I sometimes feel exactly the way you describe. There are times my house is a pig sty. It happens more often than not. But I have to remind myself that the dust bunnies don't care whether or not I am happy with my life, and when I am feeling up to getting rid of them, they will be there for me, waiting patiently.

I am pretty much a positive person, too. Spending time with my two grandsons (ages 2 and 4) makes me happy. It's hard to be sad when they are nearby. So loveable.

It also makes me happy to just sit and play with my fabric stash. I don't have to sew with it, just looking at it and feeling it pleases me.

Have you tried playing some music? There are times I just give in to the sadness and sit in a dark room, play some sad music and have a good cry. Release the tears, and let the brain chemistry have some relief. Then move on to some happier tunes.
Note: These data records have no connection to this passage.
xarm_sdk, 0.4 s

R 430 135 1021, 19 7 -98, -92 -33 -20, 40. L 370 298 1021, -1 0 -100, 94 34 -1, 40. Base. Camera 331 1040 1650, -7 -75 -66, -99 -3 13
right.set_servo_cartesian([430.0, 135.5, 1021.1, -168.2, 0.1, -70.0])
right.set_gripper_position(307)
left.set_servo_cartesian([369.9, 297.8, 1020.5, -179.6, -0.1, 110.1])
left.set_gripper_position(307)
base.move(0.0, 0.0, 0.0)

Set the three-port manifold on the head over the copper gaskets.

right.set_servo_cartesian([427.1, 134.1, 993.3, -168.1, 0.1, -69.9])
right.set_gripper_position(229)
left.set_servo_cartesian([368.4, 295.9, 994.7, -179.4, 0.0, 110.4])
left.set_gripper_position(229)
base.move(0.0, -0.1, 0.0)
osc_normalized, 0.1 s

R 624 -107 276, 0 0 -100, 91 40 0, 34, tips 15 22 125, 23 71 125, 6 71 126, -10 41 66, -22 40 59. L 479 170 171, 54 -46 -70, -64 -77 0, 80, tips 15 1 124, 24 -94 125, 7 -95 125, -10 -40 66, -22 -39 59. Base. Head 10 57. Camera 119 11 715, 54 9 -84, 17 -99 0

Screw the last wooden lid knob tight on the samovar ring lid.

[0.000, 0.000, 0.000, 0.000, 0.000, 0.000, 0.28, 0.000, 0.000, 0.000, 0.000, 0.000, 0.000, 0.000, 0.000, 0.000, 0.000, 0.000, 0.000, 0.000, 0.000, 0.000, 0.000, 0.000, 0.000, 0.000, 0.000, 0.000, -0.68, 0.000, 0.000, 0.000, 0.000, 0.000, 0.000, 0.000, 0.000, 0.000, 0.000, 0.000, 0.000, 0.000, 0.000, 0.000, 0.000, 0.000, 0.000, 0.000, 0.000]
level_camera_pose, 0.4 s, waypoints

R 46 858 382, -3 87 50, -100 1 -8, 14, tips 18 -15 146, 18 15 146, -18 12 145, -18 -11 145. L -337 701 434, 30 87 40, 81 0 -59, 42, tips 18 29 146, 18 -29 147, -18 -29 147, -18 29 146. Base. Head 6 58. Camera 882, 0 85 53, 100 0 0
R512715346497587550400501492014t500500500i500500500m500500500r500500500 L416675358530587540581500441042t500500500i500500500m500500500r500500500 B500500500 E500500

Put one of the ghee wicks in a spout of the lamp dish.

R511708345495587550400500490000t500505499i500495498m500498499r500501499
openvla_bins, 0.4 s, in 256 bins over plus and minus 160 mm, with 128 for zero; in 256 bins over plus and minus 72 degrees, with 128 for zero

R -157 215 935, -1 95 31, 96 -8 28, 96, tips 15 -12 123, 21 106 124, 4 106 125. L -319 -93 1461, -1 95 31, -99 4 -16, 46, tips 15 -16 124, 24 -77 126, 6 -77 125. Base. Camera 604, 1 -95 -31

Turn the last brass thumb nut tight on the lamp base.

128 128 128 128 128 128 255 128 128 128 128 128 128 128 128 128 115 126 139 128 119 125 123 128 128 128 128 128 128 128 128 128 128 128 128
I generally use classical music, or sometimes opera. I can't be bothered with pop tunes when I'm feeling low. I'd rather use the music to elevate my mood without the distraction of lyrics.

Here's a bigger question for you: what makes YOU happy? Is is possible for you to take some time and take a drive? Go see some beautiful scenery, nature unfolding into spring? Go to the zoo and watch the animals? Try anything that may make a change in your mood.

I'd start with a call to your Doctor first. Sounds as if you have so much on your plate that you can't make a decision on what to do first. If you are that overwhelmed, it may be good to get on medication for a short while.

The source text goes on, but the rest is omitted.